Much of the information required for these annual reports is available from a range of existing administrative data sources. These data will be extracted and collated into the report by the Menzies evaluation team.
Much of the community level data which will be compiled is publically available. Agreements have been established with the Department of Education and Training for school and system level data to be extracted from the Department of Education and Training data warehouse, the Student Assessment and Monitoring System and the Department of Education and Training Human Resources data (e.g. data on teacher and assistant teacher recruitment and retention). With the relevant departmental approvals, community level health data will be sourced from the Department of Health’s (Health Gains & Planning) and local community clinics (e.g. community rates of low birthweight, proportion of the community’s children 0-3 years who are anaemic, growth stunted or underweight).
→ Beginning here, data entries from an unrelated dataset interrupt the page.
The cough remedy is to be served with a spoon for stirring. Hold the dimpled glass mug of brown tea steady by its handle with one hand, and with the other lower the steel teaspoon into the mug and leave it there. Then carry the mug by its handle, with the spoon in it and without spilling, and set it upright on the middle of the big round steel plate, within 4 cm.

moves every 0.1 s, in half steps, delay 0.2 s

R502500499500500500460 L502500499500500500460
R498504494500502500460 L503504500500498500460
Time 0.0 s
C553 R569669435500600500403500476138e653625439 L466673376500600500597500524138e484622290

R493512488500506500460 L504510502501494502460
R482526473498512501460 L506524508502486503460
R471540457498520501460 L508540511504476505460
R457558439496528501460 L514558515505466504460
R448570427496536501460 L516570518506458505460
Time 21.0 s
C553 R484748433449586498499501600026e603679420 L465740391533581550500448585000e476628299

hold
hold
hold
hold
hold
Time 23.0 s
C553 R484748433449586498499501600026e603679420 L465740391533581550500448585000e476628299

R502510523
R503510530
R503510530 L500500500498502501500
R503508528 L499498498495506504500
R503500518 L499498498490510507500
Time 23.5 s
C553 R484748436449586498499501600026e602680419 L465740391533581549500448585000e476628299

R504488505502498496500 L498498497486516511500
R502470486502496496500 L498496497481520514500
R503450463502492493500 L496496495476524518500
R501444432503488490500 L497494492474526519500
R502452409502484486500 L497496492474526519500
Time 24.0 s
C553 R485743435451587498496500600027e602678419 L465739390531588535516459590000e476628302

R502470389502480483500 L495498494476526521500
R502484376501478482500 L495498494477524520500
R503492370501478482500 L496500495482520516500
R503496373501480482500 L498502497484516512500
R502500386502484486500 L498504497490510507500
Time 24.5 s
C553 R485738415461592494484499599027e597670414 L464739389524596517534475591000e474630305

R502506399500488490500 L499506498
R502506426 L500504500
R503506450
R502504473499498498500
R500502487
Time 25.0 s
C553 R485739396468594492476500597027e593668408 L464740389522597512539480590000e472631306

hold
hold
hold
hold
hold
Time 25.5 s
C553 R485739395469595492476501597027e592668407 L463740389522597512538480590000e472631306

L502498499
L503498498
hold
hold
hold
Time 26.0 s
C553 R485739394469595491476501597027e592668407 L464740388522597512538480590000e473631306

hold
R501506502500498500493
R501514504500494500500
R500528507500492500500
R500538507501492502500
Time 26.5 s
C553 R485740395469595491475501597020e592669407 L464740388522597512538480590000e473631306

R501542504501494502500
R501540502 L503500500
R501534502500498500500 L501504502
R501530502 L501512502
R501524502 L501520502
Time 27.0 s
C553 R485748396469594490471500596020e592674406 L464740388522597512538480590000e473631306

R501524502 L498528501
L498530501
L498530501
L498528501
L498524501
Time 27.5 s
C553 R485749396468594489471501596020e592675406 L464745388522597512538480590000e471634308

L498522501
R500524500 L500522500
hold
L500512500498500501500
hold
Quantitative outcome measures include school attendance, National Assessment Program for Literacy and Numeracy results and other measures of school engagement and learning. Data from the Australian Early Development Index collected on all children’s first year at school in 2009, 2012, 2015 and 2018 will serve as community level indicators of outcomes for the evaluation of new early childhood programs being implemented through the SSBF program (e.g. Integrated Child and Family Centres being established in the SSBF ‘college’ sites).
It is well established that socio-demographic and health factors have a profound influence on a child’s education outcomes and that those factors operate at both a community and an individual level. For example both the overall quality of community housing and the conditions in a child’s home are significant predictors of a child’s health outcomes in remote Aboriginal communities (Bailie et al 2010). Socio-demographic factors are strong predictors of education outcomes in remote communities in WA, NT and Queensland (McKenzie et al 2010) and the patterns of influence are significantly different to the mainstream Australian context.
In view of this complex and poorly understood interplay of factors it is important that the monitoring system also collects data on socio-demographic variables known from other studies to play a significant role in determining student’s educational outcomes.
In parallel with this ‘top down’ evaluation we will be undertaking a ‘bottom up’ evaluation using the ‘Participatory Performance Story Reporting’ (Mayne 2004) and ‘Most Significant Change’ (Dart and Mayne 2003) methodologies.
Both qualitative and quantitative data will be collected in a brief (40 minute) household interview with the consenting carers of around 15 children enrolled in each of the ‘College’ schools. These carer interviews will be conducted by the Menzies team with the assistance of locally recruited interviewing staff/interpreters.
Other interview data will be collected from a random sample of the school’s teachers and assistant teachers.
Both the family and school staff interviews will gather information regarding community and school perceptions of the progress of the SSBF “college” model in improving school community collaboration and students’ engagement with school learning. The school’s Remote Learning Partnership Agreement and the community’s Local Implementation Plan informed many of the items in these questionnaires.
Details of the data can be found in attachment E “list of data fields”. It is important to note that many of the fields are optional: specific communities will choose to include them or not in order to reflect their particular local issues.